The starting values for the efficacy stop and for \(c_2\) is the \(1-\alpha\)-
quantile of the normal distribution.
init_design <- function(order) {
TwoStageDesign(
n1 = ceiling(pwr::pwr.t.test(d = .3,
sig.level = .025,
power = .8,
alternative = "greater")$n) / 2,
c1f = 0,
c1e = qnorm( 1 - 0.025),
n2 = ceiling(pwr::pwr.t.test(d = .3,
sig.level = .025,
power = .8,
alternative = "greater")$n) / 2,
c2 = qnorm(1 - 0.025),
order = order
)
}
6.2.4 Optimization
The optimal design is computed for three different integration orders: 5, 8, and 11.
6.2.5 Test cases
Check if the optimization algorithm converged in all cases.
opt %>%
transmute(
order,
iterations = purrr::map_int(opt$design,
~.$nloptr_return$iterations) ) %>%
{print(.); .} %>%
{testthat::expect_true(all(.$iterations < opts$maxeval))}
## # A tibble: 3 × 2
## order iterations
## <dbl> <int>
## 1 5 2372
## 2 8 5378
## 3 11 10689
Test the constraints on type one error rate and power by simulation and
compare the results to the outcome of evaluate()
.
opt %>%
transmute(
order,
toer = map_dbl(design,
~evaluate(Power(datadist, PointMassPrior(.0, 1)), .$design) ),
toer_sim = map_dbl(opt$design,
~sim_pr_reject(.[[1]], .0, datadist)$prob),
power = map_dbl(design,
~evaluate(Power(datadist, PointMassPrior(.3, 1)), .$design) ),
power_sim = map_dbl(opt$design,
~sim_pr_reject(.[[1]], .3, datadist)$prob),
ess = map_dbl(design, ~evaluate(ess, .$design) ),
ess_sim = map_dbl(opt$design, ~sim_n(.[[1]], .3, datadist)$n)
) %>%
unnest(., cols = c(toer, toer_sim, power, power_sim)) %>%
{print(.); .} %>% {
testthat::expect_true(all(.$toer <= alpha * (1 + tol)))
testthat::expect_true(all(.$toer_sim <= alpha * (1 + tol)))
testthat::expect_true(all(.$power >= min_power * (1 - tol)))
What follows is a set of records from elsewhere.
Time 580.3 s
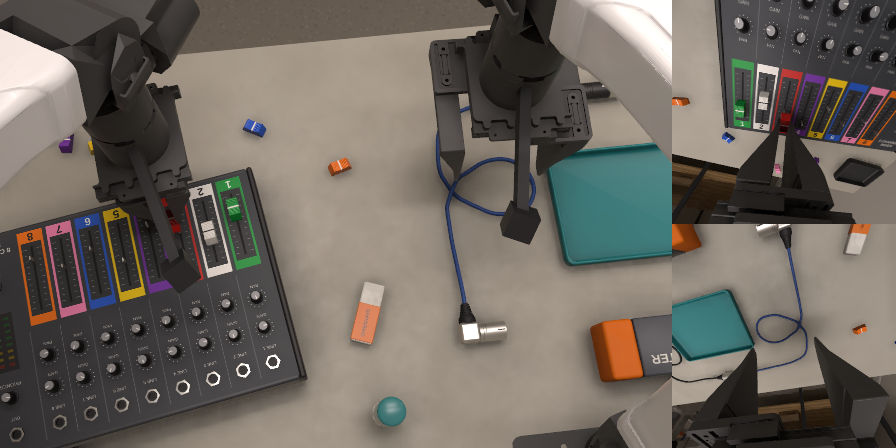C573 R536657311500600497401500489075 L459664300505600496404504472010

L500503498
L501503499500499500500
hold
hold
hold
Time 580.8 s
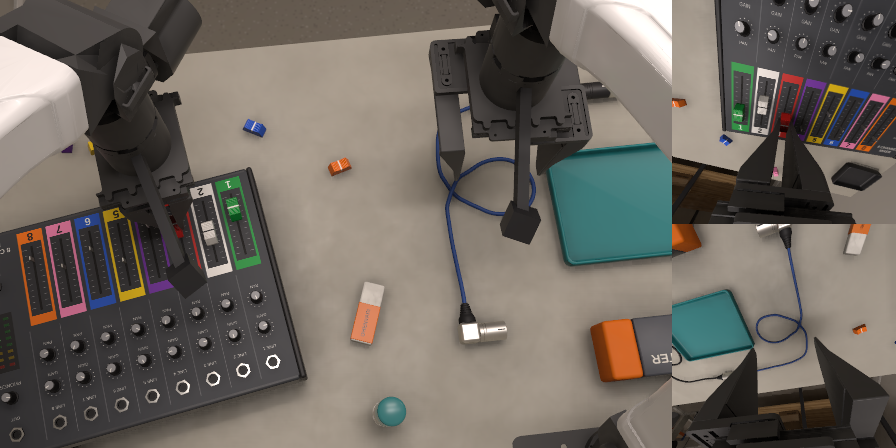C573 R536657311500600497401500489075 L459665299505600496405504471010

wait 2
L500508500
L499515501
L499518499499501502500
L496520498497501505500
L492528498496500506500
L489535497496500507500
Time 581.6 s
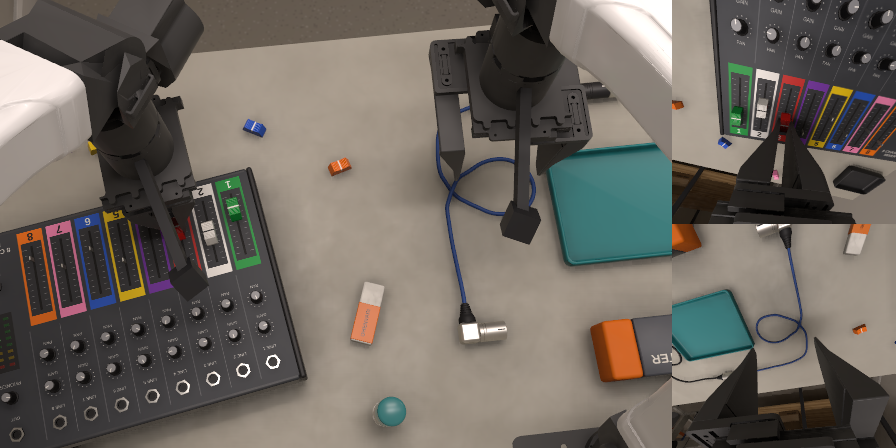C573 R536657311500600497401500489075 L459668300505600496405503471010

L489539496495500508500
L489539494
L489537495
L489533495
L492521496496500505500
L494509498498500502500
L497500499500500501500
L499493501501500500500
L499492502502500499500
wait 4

testthat::expect_true(all(.$power_sim >= min_power * (1 - tol))) }
## # A tibble: 3 × 7
## order toer toer_sim power power_sim ess ess_sim
## <dbl> <dbl> <dbl> <dbl> <dbl> <dbl> <dbl>
## 1 5 0.0250 0.0250 0.799 0.800 71.0 71.0
## 2 8 0.0250 0.0250 0.800 0.800 71.0 71.0
## 3 11 0.0250 0.0250 0.800 0.800 71.0 71.0
6.3 Variant V-2, utility maximization
6.3.1 Objective
In this variant, a utility function consisting of expected sample size and power is minimized. The parameter \(\lambda\) that is describing the ratio between expected sample size and power is varied.
6.3.2 Constraints
The type one error rate is controlled at 0.025 on the boundary of the null hypothesis. Hence, the previous inequality can still be used. There is no constraint on power any more because power is part of the objective utility function.
6.3.3 Initial Design
The previous initial design with order \(5\) is applied.
6.3.4 Optimization
The optimal design is computed for two values of \(\lambda\): 100 and 200.
6.3.5 Test cases
Firstly, it is checked whether the maximum number of iterations was not exceeded in both flavours.
opt_utility %>%
transmute(
lambda,
iterations = purrr::map_int(opt_utility$design,
~.$nloptr_return$iterations) ) %>%
{print(.); .} %>%
{testthat::expect_true(all(.$iterations < opts$maxeval))}
## # A tibble: 2 × 2
## lambda iterations
## <dbl> <int>
## 1 100 3338
## 2 200 3154
Type one error rate control is tested for both designs by simulation and by
adoptr
’s function evaluate
.
In addition, it is tested if the design with larger \(\lambda\) (i.e.,
stronger focus on power), shows the larger overall power.
opt_utility %>%
transmute(
lambda,
toer = map_dbl(design,
~evaluate(Power(datadist, PointMassPrior(.0, 1)), .$design) ),
toer_sim = purrr::map(opt_utility$design,
~sim_pr_reject(.[[1]], .0, datadist)$prob),
power = map_dbl(design,
~evaluate(Power(datadist, PointMassPrior(.3, 1)), .$design) ),
power_sim = purrr::map(opt_utility$design,
~sim_pr_reject(.[[1]], .3, datadist)$prob) ) %>%
unnest(., c(toer, toer_sim, power, power_sim)) %>%
{print(.); .} %>% {
testthat::expect_true(all(.$toer <= alpha * (1 + tol)))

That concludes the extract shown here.